Upcoming Potential Catalysts on the Economic Calendar for U.S. & Asia:

  • BOC Lane speech at 6:00 pm GMT
  • FOMC Meeting Minutes at 6:00 pm GMT
  • Australia Manufacturing & Services PMI at 11:00 pm
  • Japan Trade balance at 11:50 pm GMT
  • Japan Manufacturing & Services PMI at 12:30 am GMT (May 21)
  • RBA Governor Lowe speech at 2:30 am GMT (May 21)

What to Watch: AUD/JPY

AUD/JPY 1-Hour Forex Chart
AUD/JPY 1-Hour Forex Chart

AUD/JPY has been in full-on rally mode this week as positive global risk sentiment continues to dominate, fueled by lockdown easing and economic recovery hopes. 

But the pair did stall its rally over the last session, ranging somewhere in between the 70.00 – 71.00 area. So, the question now is will the pair breakout higher and resume the uptrend?

Well, a big part of answering that question is the broad global risk environment, which is likely to stay in risk-on mode in the short-term given the geopolitical catalysts mentioned above.

It’s not likely until we see whether or not coronavirus cases spike higher or drop as a result of the re-opening that global risk sentiment will change.

So, the odds are that the uptrend will hold, but the PMI data coming up from Australian and Japan may shift the traders’ bias on the pair. Depending on the numbers, we may see a short-term shift in bias on AUD/JPY.

If you’re a bull on AUD/JPY, a better-than-expected Australian read vs. a negative Japanese PMI read could be the catalysts to break above the current resistance area around the 71.00 handle.
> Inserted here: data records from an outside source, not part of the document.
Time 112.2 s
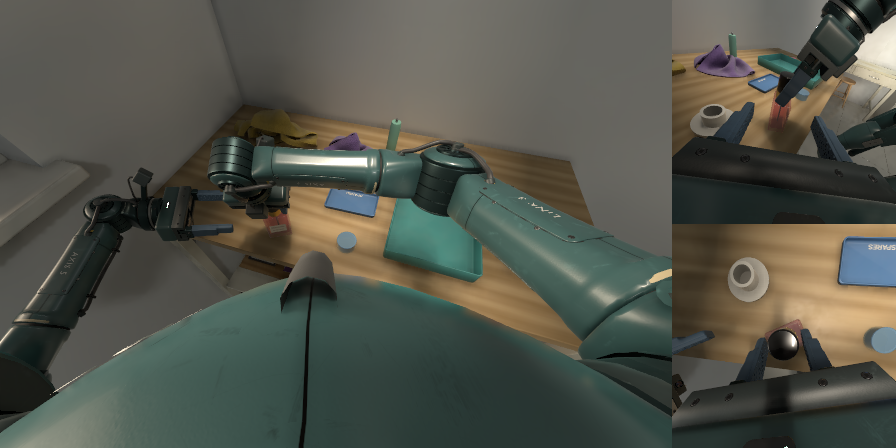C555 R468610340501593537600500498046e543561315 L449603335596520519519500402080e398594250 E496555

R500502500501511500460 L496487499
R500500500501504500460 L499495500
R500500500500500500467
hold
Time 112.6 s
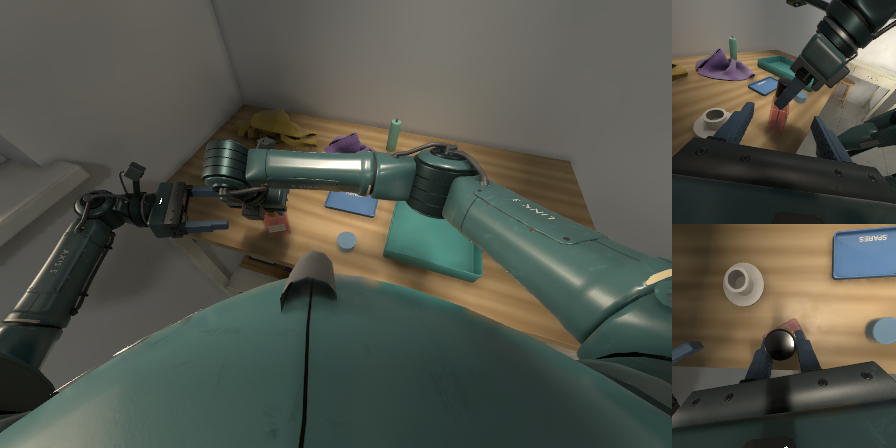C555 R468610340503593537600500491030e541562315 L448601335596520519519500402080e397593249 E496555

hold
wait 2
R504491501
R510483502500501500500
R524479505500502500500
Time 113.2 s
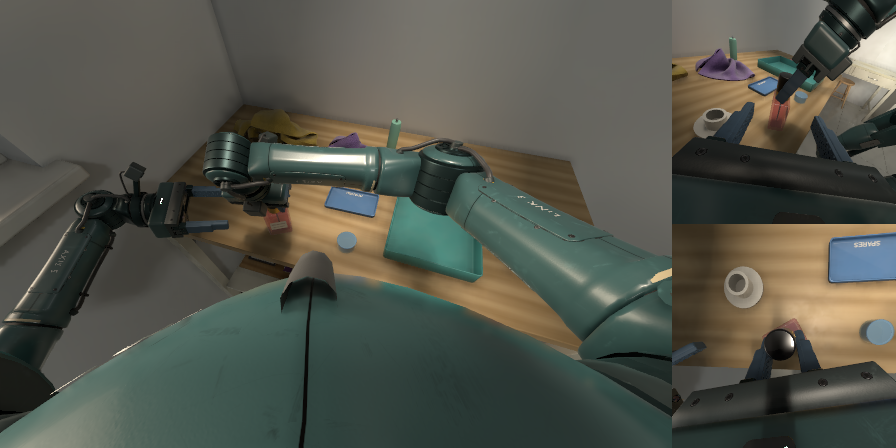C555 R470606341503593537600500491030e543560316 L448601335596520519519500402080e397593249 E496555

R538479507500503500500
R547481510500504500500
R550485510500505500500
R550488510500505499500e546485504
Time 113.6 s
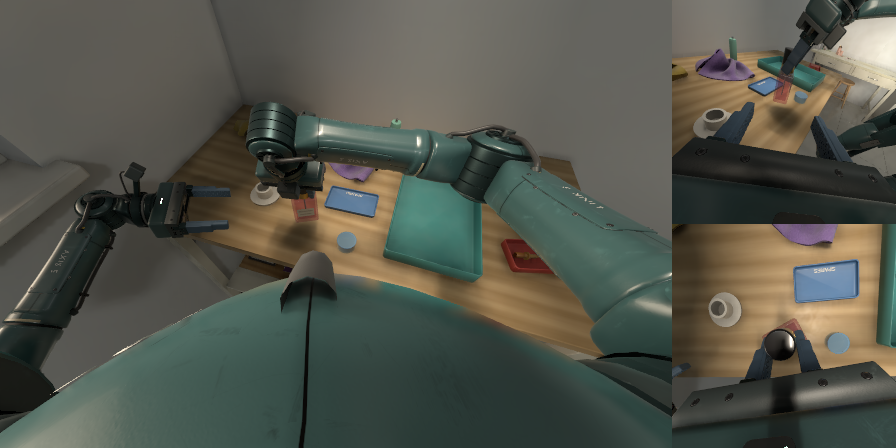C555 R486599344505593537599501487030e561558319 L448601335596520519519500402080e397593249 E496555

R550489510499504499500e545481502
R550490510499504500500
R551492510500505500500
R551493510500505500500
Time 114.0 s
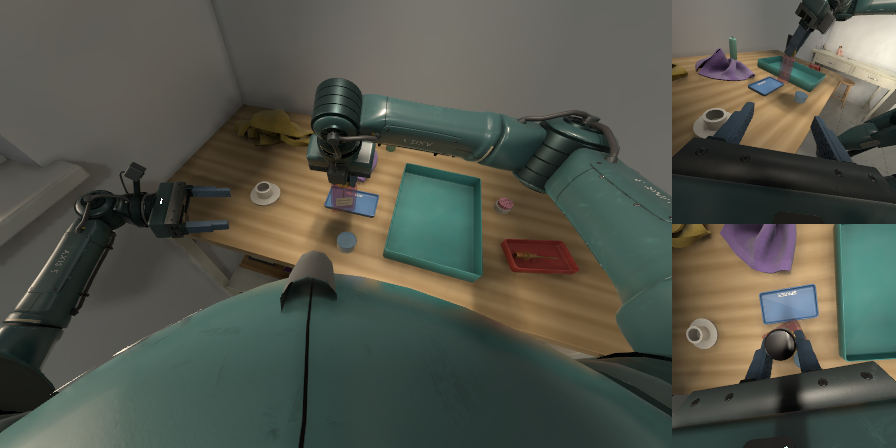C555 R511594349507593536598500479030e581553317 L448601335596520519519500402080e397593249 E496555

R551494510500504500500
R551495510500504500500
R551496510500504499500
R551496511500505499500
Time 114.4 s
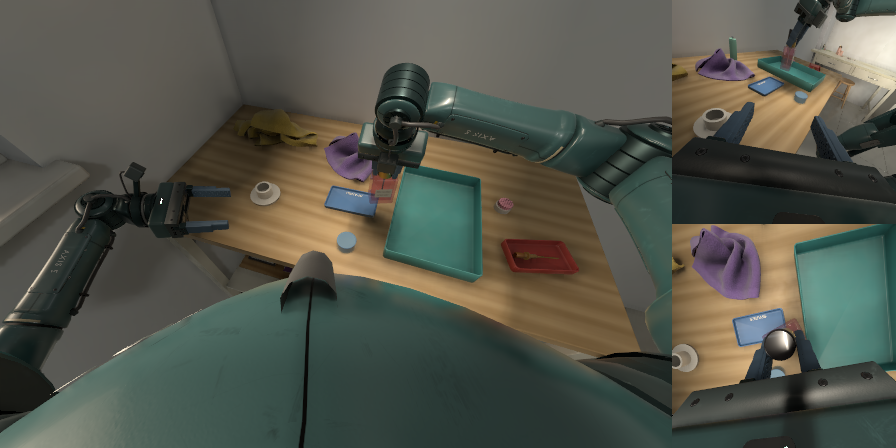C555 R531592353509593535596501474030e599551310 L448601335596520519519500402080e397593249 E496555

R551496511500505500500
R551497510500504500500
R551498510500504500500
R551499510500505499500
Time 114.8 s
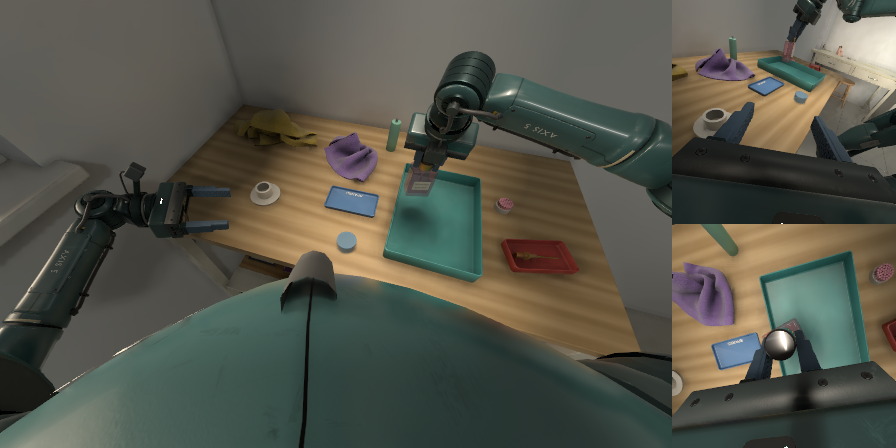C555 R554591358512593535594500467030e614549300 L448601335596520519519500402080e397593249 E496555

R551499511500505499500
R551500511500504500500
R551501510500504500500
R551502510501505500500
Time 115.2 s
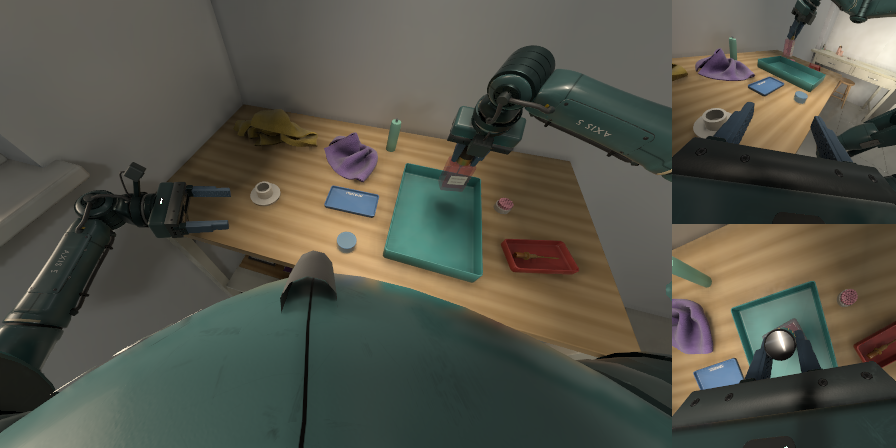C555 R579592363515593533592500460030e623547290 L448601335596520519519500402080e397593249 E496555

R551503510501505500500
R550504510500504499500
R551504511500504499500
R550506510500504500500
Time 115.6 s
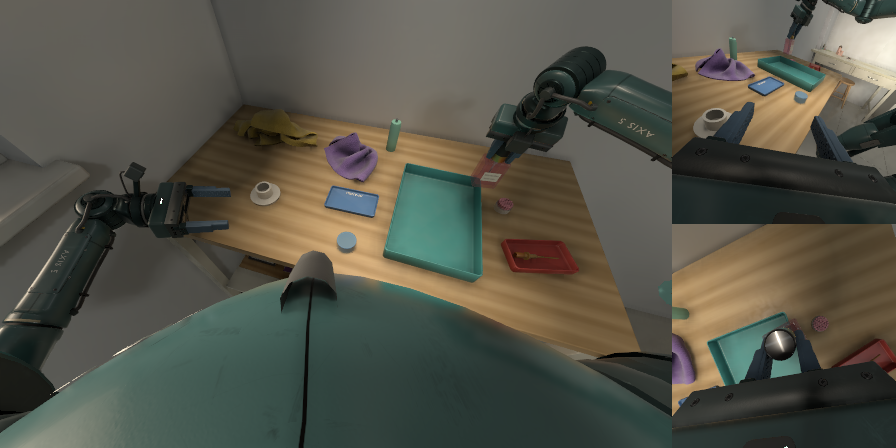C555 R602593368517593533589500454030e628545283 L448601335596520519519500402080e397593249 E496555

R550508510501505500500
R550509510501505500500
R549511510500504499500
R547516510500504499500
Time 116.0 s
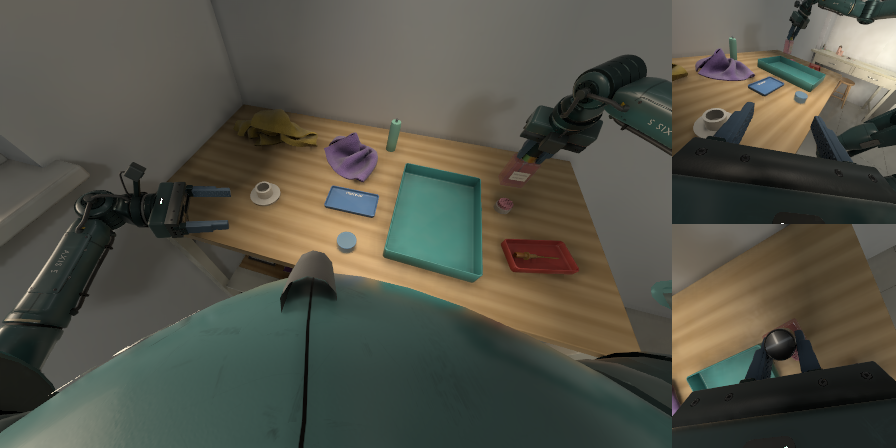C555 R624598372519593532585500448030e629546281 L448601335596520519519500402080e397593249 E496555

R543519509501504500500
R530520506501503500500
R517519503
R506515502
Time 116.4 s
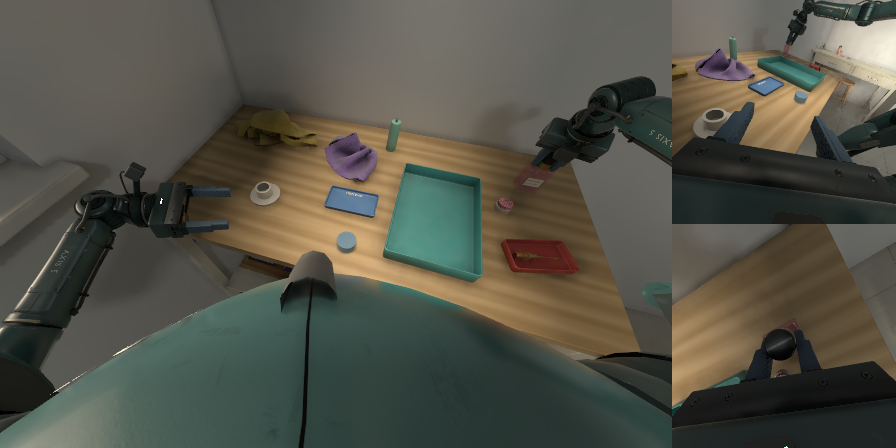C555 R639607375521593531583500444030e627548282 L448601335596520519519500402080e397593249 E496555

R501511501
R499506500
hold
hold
If so, watch out for a break/retest/hold scenario around 71.00 before considering a long position in the pair, which can be played as either a short-term or medium-term position given the current trend.

If the pair makes it’s way back to the support area around 70.15, then bullish support patterns around there should also be considered for a long position as well.

If you’re a bear on the pair, a negative update from Australia and positive update from Japan could take the pair lower, but more likely, it’ll take a shift back to negative global risk sentiment to get traders really bearish on the pair.

If these scenarios play out, shorting at current levels up to 72.00 (within the daily ATR of around 100 pips) makes sense for a swing position to target last week’s lows around 68.50 (a rough 2.5:1 R: R).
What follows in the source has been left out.